I am making a web form and I am validating the inputs via ajax. For every keypress on an input tag, the value is sent to a php file where its checked for numeric value etc. This was easy, I just have it echo back a error message response which is displayed. On this same keypress, I also want it to check if ALL the input values are != "" so that the person can't leave an entry blank. I am trying to have it control whether or not the submit butto开发者_开发技巧n works. This is where I get stuck. Is there a way to send two things back in an ajax request? I tried using the php session object but it wouldn't work the way I wanted (since ajax isn't updating the entire page.)


Yes you can. Two options:

1 - quick and dirty - you could send a string back with the two items you need. You would need to concatenate the two items you need to send back into one string. Your onSuccess function would then split the string into the two items you want.

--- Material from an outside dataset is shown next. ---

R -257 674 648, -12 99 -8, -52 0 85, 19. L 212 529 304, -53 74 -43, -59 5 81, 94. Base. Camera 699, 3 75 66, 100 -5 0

2 - elegant solution - you can create a JSON object in the server and send it back. A JSON string is something like foo = { "var1" : "response1" , "var2" : "response2" }. In your client-side script you would reference var1.response1 and var2.response2. See below one example using Mootools (a well-known javascript library) and PHP:

javascript code (client):

var params = "id=123&page=1&product=12"; //anything you need to pass to the server
var myRequest = new request.JSON({url:"url of your server script", onSuccess: function(result) {alert(result.response1); alert(result.response2);}).post(params);

PHP code (server):

 $a["response1"] = response1; //first thing you need to pass back
 $a["response2"] = response2; //second thing you need to pass back
 echo json_encode($a); // this will convert $a array to a json string

I hope this helps. Good luck!


You should use json for this one.

$errors = array('Error1', 'Error2');
echo json_encode($errors);


You could attach an onsubmit handler to the form that returns a boolean for success/failure.


<script>
function myValidation(){
 /*

 Your AJAX validation call here.

 */
 if(valid){
    return true;
 }else{
    return false;
 }
} 
</script>
<form onsubmit="return myValidation();">
    <input type="submit" name="submit" value="Submit" />
</form>

If the validation returns false, the form will not submit. A return of true allows the form to process as necessary.


Why aren't you doing this with straight jQuery? It seems ridiculous to make an ajax call to validate a form through PHP while the user is filling it out. Validate the data after submission with PHP, not during.

That is unless you need to match the input to something in the database, but it doesn't sound like that's the case here.